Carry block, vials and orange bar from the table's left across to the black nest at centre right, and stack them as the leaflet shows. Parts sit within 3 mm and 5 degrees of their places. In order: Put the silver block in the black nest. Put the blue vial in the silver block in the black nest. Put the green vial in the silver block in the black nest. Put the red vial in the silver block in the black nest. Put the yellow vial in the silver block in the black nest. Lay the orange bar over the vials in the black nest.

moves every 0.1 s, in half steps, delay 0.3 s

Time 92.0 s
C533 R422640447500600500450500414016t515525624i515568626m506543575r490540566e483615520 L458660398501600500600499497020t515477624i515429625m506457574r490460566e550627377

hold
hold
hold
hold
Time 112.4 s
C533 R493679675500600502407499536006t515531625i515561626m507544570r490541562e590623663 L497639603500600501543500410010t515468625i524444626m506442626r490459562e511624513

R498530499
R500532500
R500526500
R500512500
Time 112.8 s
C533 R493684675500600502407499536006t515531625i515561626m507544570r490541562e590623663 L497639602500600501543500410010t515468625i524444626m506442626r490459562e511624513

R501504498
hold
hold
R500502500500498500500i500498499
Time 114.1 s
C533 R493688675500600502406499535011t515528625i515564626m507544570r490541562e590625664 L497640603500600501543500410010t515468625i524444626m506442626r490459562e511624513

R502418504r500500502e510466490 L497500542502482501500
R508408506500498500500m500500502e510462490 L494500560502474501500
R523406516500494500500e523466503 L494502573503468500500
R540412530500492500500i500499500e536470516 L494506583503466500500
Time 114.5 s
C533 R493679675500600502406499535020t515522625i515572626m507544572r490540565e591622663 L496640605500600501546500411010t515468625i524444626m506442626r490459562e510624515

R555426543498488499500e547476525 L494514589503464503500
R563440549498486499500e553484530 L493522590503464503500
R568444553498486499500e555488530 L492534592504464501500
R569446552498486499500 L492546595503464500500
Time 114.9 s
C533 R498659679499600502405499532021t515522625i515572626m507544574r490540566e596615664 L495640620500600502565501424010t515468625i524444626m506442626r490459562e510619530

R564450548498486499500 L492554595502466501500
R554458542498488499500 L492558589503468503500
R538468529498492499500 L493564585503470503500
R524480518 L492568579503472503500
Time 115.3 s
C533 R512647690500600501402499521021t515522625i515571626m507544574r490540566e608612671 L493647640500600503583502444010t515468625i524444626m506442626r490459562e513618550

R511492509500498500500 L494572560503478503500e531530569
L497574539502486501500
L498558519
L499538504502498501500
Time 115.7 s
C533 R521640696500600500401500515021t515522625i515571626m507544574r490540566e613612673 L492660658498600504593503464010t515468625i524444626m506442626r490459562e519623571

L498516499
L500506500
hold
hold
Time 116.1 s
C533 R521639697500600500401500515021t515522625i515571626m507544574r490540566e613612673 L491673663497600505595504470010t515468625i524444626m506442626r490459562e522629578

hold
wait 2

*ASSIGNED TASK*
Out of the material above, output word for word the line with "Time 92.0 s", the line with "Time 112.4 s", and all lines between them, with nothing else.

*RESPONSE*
Time 92.0 s
C533 R422640447500600500450500414016t515525624i515568626m506543575r490540566e483615520 L458660398501600500600499497020t515477624i515429625m506457574r490460566e550627377

hold
hold
hold
hold
Time 112.4 s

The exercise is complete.